Keeping in touch is key - even if you use the old-fashioned ways
I’M sitting at the kitchen table and, if yours is anything like ours, it is covered with farming publications (some still in their wrappers!), post, spare bits of clothing, pens, spectacle cases, the odd torch needing a battery, scribbled notes on the back of envelopes, and other strange places.
I remember many an important number being written on a cigarette packet by father-in-law, pencil replaced in its usual place – behind his right ear!
Keeping in touch while a second wave of Covid rears its ugly head and means more restrictions, is a difficult situation for families, let alone businesses that are trying to carry on as normally as is possible.
Farming can still stay abreast of the situation by old and new means – there are more and more online opportunities to listen to and watch and a variety of subjects that can benefit a business.
I recently listened to one on negotiating, for example.

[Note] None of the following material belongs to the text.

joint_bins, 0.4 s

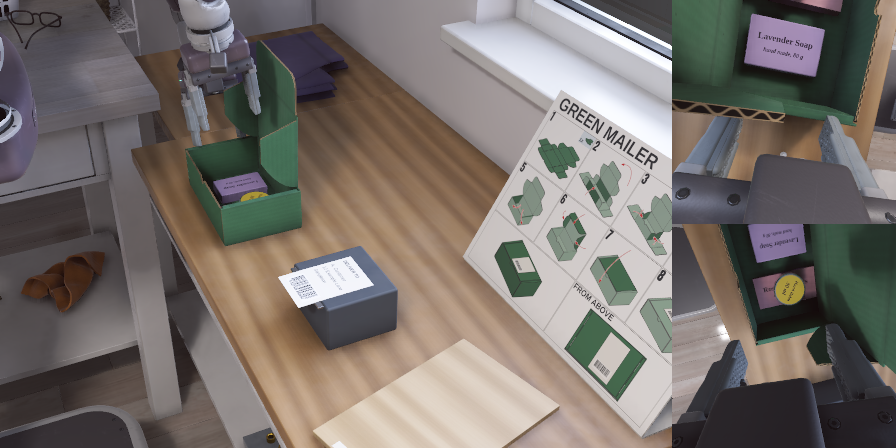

The NFU is no exception, providing webinars on a wide range of pertinent subjects, to help your business cope with oncoming changes and to understand the political scene in its ever changing glory.
It is a critical time for Brexit deals as December 31 gets closer and the implications to our industry become more evident.
Also the formulation of the Elms scheme should be taking shape in
a more coherent way. It did seem to be travelling in a generally positive direction for farming. Of course Covid security must be kept up with – particularly if you employ people, and this forms another layer of regulation to consider.
But then there is also the mobile
and broadband coverage rural areas need, to enable knowledge transfer alongside social contact.
The Government is providing extra funding to enable digital connectivity in hard-to-reach areas.
Maybe these might encourage the younger, more web-adept farmers who are so busy with work and family commitments to physically attend a meeting, but can have their interest piqued and then find half an hour to take part or listen later.
If the weather has been kind then field work should be up to date, tups will be busy and we will be pondering the results of the past season’s harvest (or lack of) and watching grain price/milk price/meat price/ hay and straw prices/feed price, pig and poultry prices, to try to read what the coming year might bring.
Nothing could be as bad as the last year, surely?